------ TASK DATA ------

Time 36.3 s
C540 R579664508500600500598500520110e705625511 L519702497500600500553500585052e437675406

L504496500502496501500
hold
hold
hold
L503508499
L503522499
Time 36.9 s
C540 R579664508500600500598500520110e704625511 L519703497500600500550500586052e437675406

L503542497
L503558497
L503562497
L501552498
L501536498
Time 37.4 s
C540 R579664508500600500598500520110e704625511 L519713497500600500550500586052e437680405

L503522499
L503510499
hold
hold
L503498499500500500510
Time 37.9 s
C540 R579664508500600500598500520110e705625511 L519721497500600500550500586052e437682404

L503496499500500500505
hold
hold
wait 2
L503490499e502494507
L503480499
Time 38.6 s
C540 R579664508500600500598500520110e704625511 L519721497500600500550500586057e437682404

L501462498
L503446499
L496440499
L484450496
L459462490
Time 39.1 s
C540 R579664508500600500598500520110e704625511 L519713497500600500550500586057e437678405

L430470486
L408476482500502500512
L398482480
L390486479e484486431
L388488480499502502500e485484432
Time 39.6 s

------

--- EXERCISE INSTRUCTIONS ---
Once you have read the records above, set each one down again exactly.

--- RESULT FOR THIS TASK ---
Time 36.3 s
C540 R579664508500600500598500520110e705625511 L519702497500600500553500585052e437675406

L504496500502496501500
hold
hold
hold
L503508499
L503522499
Time 36.9 s
C540 R579664508500600500598500520110e704625511 L519703497500600500550500586052e437675406

L503542497
L503558497
L503562497
L501552498
L501536498
Time 37.4 s
C540 R579664508500600500598500520110e704625511 L519713497500600500550500586052e437680405

L503522499
L503510499
hold
hold
L503498499500500500510
Time 37.9 s
C540 R579664508500600500598500520110e705625511 L519721497500600500550500586052e437682404

L503496499500500500505
hold
hold
wait 2
L503490499e502494507
L503480499
Time 38.6 s
C540 R579664508500600500598500520110e704625511 L519721497500600500550500586057e437682404

L501462498
L503446499
L496440499
L484450496
L459462490
Time 39.1 s
C540 R579664508500600500598500520110e704625511 L519713497500600500550500586057e437678405

L430470486
L408476482500502500512
L398482480
L390486479e484486431
L388488480499502502500e485484432
Time 39.6 s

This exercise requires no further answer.